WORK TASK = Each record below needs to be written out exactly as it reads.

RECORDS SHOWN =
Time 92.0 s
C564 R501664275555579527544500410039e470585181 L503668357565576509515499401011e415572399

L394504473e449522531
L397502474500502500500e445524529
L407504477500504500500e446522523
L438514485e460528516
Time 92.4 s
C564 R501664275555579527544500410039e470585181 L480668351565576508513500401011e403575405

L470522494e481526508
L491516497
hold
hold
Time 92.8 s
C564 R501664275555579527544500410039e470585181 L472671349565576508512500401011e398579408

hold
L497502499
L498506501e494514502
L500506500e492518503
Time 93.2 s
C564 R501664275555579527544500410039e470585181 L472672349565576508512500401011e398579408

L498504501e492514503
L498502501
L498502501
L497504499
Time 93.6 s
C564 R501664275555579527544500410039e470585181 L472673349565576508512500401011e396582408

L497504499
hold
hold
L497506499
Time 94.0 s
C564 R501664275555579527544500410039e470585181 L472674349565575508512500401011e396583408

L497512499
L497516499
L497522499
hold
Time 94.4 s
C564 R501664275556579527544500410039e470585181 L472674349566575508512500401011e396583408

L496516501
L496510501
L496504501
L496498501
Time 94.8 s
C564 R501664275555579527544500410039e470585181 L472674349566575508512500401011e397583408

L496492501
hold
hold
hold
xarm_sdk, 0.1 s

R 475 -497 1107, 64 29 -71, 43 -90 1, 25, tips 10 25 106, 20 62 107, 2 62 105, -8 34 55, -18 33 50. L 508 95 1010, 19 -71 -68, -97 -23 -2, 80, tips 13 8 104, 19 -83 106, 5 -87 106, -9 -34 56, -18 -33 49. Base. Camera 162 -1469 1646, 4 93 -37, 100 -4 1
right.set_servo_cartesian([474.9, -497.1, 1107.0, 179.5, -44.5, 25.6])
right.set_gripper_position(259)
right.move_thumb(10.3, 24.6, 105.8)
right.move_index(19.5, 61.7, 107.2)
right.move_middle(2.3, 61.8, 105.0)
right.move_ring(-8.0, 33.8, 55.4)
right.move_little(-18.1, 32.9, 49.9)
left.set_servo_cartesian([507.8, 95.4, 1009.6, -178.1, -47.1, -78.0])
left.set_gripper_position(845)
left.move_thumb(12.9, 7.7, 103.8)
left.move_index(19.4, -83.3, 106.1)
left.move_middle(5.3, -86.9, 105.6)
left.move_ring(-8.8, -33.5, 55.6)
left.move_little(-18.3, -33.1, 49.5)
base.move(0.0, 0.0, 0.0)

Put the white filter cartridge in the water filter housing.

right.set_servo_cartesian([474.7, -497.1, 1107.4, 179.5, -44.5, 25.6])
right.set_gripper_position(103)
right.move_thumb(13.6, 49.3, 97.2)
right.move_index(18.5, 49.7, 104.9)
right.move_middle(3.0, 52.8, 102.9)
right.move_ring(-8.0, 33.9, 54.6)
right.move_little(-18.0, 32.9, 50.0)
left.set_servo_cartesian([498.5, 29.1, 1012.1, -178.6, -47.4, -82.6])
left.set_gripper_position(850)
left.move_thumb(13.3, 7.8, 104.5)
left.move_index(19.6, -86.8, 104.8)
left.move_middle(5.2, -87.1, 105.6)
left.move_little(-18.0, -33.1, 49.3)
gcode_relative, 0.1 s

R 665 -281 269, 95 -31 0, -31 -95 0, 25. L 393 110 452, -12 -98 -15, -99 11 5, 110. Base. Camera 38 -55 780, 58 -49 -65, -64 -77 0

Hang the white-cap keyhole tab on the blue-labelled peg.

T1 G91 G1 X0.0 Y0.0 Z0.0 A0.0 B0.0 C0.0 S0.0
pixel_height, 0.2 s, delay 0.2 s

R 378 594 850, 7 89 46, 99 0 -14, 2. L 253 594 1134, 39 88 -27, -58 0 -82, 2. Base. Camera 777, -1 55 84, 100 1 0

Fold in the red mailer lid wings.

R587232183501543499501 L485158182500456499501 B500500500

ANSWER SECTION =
Time 92.0 s
C564 R501664275555579527544500410039e470585181 L503668357565576509515499401011e415572399

L394504473e449522531
L397502474500502500500e445524529
L407504477500504500500e446522523
L438514485e460528516
Time 92.4 s
C564 R501664275555579527544500410039e470585181 L480668351565576508513500401011e403575405

L470522494e481526508
L491516497
hold
hold
Time 92.8 s
C564 R501664275555579527544500410039e470585181 L472671349565576508512500401011e398579408

hold
L497502499
L498506501e494514502
L500506500e492518503
Time 93.2 s
C564 R501664275555579527544500410039e470585181 L472672349565576508512500401011e398579408

L498504501e492514503
L498502501
L498502501
L497504499
Time 93.6 s
C564 R501664275555579527544500410039e470585181 L472673349565576508512500401011e396582408

L497504499
hold
hold
L497506499
Time 94.0 s
C564 R501664275555579527544500410039e470585181 L472674349565575508512500401011e396583408

L497512499
L497516499
L497522499
hold
Time 94.4 s
C564 R501664275556579527544500410039e470585181 L472674349566575508512500401011e396583408

L496516501
L496510501
L496504501
L496498501
Time 94.8 s
C564 R501664275555579527544500410039e470585181 L472674349566575508512500401011e397583408

L496492501
hold
hold
hold
xarm_sdk, 0.1 s

R 475 -497 1107, 64 29 -71, 43 -90 1, 25, tips 10 25 106, 20 62 107, 2 62 105, -8 34 55, -18 33 50. L 508 95 1010, 19 -71 -68, -97 -23 -2, 80, tips 13 8 104, 19 -83 106, 5 -87 106, -9 -34 56, -18 -33 49. Base. Camera 162 -1469 1646, 4 93 -37, 100 -4 1
right.set_servo_cartesian([474.9, -497.1, 1107.0, 179.5, -44.5, 25.6])
right.set_gripper_position(259)
right.move_thumb(10.3, 24.6, 105.8)
right.move_index(19.5, 61.7, 107.2)
right.move_middle(2.3, 61.8, 105.0)
right.move_ring(-8.0, 33.8, 55.4)
right.move_little(-18.1, 32.9, 49.9)
left.set_servo_cartesian([507.8, 95.4, 1009.6, -178.1, -47.1, -78.0])
left.set_gripper_position(845)
left.move_thumb(12.9, 7.7, 103.8)
left.move_index(19.4, -83.3, 106.1)
left.move_middle(5.3, -86.9, 105.6)
left.move_ring(-8.8, -33.5, 55.6)
left.move_little(-18.3, -33.1, 49.5)
base.move(0.0, 0.0, 0.0)

Put the white filter cartridge in the water filter housing.

right.set_servo_cartesian([474.7, -497.1, 1107.4, 179.5, -44.5, 25.6])
right.set_gripper_position(103)
right.move_thumb(13.6, 49.3, 97.2)
right.move_index(18.5, 49.7, 104.9)
right.move_middle(3.0, 52.8, 102.9)
right.move_ring(-8.0, 33.9, 54.6)
right.move_little(-18.0, 32.9, 50.0)
left.set_servo_cartesian([498.5, 29.1, 1012.1, -178.6, -47.4, -82.6])
left.set_gripper_position(850)
left.move_thumb(13.3, 7.8, 104.5)
left.move_index(19.6, -86.8, 104.8)
left.move_middle(5.2, -87.1, 105.6)
left.move_little(-18.0, -33.1, 49.3)
gcode_relative, 0.1 s

R 665 -281 269, 95 -31 0, -31 -95 0, 25. L 393 110 452, -12 -98 -15, -99 11 5, 110. Base. Camera 38 -55 780, 58 -49 -65, -64 -77 0

Hang the white-cap keyhole tab on the blue-labelled peg.

T1 G91 G1 X0.0 Y0.0 Z0.0 A0.0 B0.0 C0.0 S0.0
pixel_height, 0.2 s, delay 0.2 s

R 378 594 850, 7 89 46, 99 0 -14, 2. L 253 594 1134, 39 88 -27, -58 0 -82, 2. Base. Camera 777, -1 55 84, 100 1 0

Fold in the red mailer lid wings.

R587232183501543499501 L485158182500456499501 B500500500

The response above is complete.